By Tim Tunnard, Senior Business Development Manager, Peacock Engineering
Organisations running and maintaining physical assets have to engage in a balancing act of maximising uptime, safety and longevity, against the need to keep control of maintenance costs, and perform maintenance in the most optimal way. Depending on the nature of the organisation and the assets involved, the balance point can be very different – for example, a power generation utility with grid capacity commitments will see maximising asset uptime and safety as critical. Conversely, a facilities management business running electrical services in a building may see controlling maintenance costs and SLA compliance as their priority.
In the past, lack of data on asset performance has meant that most asset managers have had to adopt one of two maintenance strategies:
1. Over-maintain – for organisations running critical infrastructure, or where public safety is involved, and assets must be kept running at all costs
2. Run-to-fail – where uptime is not critical, and cost control is paramount, this has traditionally been the most cost effective maintenance strategy
Now, however, the ability to capture data on asset performance and to then be able to process it immediately via Enterprise Asset Management systems (EAM) is enabling the possibility of a new maintenance strategy – Predictive Maintenance.

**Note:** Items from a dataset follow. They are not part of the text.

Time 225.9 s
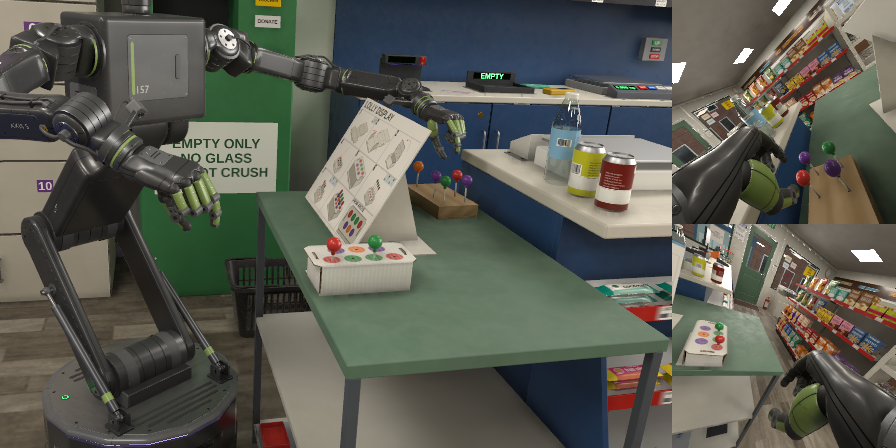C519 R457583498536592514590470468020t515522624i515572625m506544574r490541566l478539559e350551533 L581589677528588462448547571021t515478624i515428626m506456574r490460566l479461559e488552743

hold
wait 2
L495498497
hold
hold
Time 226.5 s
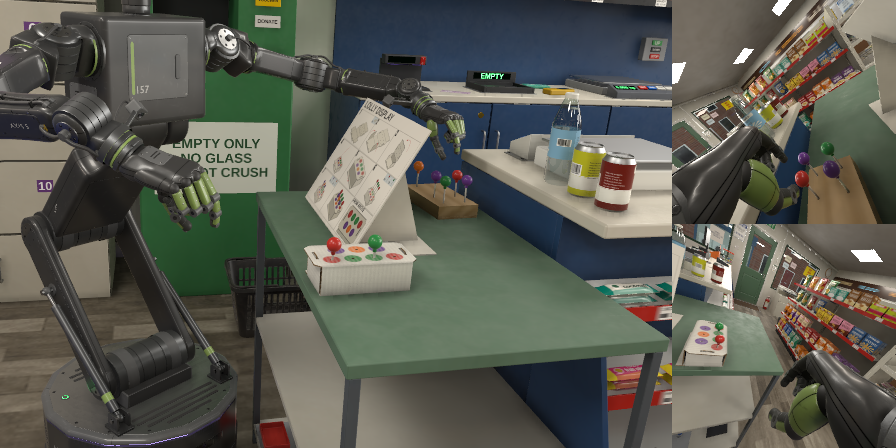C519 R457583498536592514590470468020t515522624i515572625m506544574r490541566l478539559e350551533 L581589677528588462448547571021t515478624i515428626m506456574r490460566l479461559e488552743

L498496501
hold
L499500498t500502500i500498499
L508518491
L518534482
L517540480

Predictive Maintenance relies on analysing data for an asset (or asset class), to establish over a time the likely failure point for that asset. Once an accurate picture of an asset’s performance is built up, a company can add algorithms which can automatically schedule maintenance at optimum points to avoid asset failure. To implement this successfully in an organisation, it is vital that all the data on asset performance is collected systematically (usually automatically), and it’s the right sort of data, and the best way of doing that is by using an EAM system.
Recent innovations in mobile asset management systems also now means maintenance crews can add data directly to the EAM at every visit and make or escalate decisions on the spot. This avoids any delays or inaccuracies with the data, which is vital preparation for implementing Predictive Maintenance.

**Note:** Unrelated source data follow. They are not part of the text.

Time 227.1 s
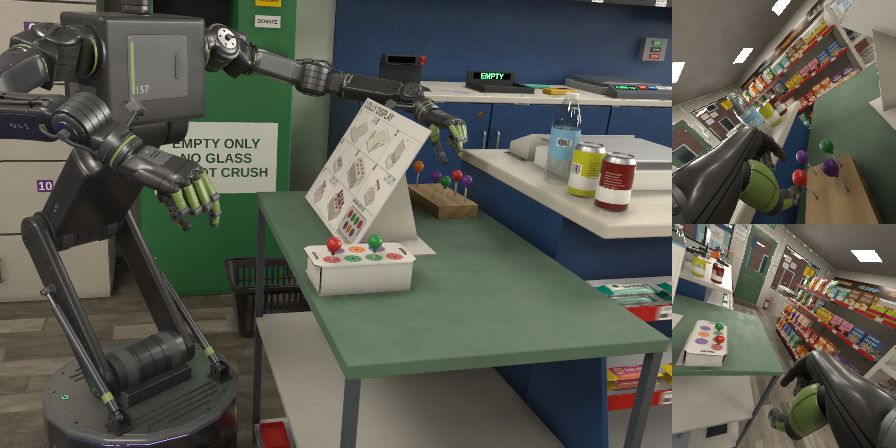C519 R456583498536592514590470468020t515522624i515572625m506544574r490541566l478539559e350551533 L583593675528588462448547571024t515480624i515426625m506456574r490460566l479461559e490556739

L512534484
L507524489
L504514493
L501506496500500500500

The EAM asset data can be combined with data collected automatically from remote sensors, using Internet of Things technology (for example, SCADA sensors), to finesse the intervention points according to the parameters set – such as average temperature, read by a heat sensor, or the wear rate of a bearing, measured using a vibration sensor.
The same sensors can be used to trigger alarms for immediate intervention, via the EAM, according to the conditions set. But users of Predictive Maintenance generally find that sensor-based monitoring reduces the requirement for manual intervention, by screening out false alarms, making data-based decisions about the state of the asset, and reducing maintenance visits.

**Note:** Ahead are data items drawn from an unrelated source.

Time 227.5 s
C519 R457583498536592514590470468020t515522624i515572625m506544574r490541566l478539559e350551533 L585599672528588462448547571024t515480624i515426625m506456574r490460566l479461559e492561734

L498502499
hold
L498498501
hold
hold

Less maintenance, more uptime
Predictive Maintenance is all about being able to strike the right balance in an asset maintenance strategy. It can significantly reduce maintenance on each asset, and result in greater uptime. Customers using Predictive Maintenance often report startling results – for example, one global car manufacturer that used Maximo saw its manufacturing downtime slashed by 50%.
The EAM system then monitors and leverages the company’s maintenance benchmark KPIs such as MTBF (meantime between failure) and MTTF (meantime to failure), which users can use to predict the likely best time to perform proactive maintenance on the asset. The EAM system can then automatically schedule the maintenance with the appropriate work crew.
Reducing asset failure
In the event of an asset failure, the EAM data will conduct a Root Cause Analysis, and use data collected about the failure, to improve the modelling for that asset. This helps minimise future failures for the individual asset, and any similar ones.
It’s important to note though that equipment failure is an important part of the AI learning process, and that with the complexity of variables affecting each asset (for example: weather, fuel quality, frequency of use), it can take some time for algorithms to deliver the accuracy that Predictive Maintenance requires.
In particular industries safety and legal compliance are of paramount concern. Some of these industries may also be facing multiple challenges – e.g. falling prices, increased competition, heavy regulation, and underperformance penalties. In these situations, it is critical that businesses take advantage of new technologies wherever possible. Using AI based Predictive Maintenance is one way to square the circle – enabling them to increase reliability of assets, while simultaneously reducing maintenance costs.
The increased reliability that Predictive Maintenance brings is also helpful to businesses dealing directly with the public. Reducing the chances of catastrophic failures and getting early warnings of possible outages or otherissues, avoids the potential for financial and reputational damage which can be caused by such failures.
Although Predictive Maintenance is still in its infancy, the potential is clearly huge. Collecting the right data is a key first step. along with an Enterprise Asset Management system – vital for collating that data to then be able to use for Predictive Maintenance. Together they make an effective asset management and maintenance strategy that means less maintenance spend and greater productivity.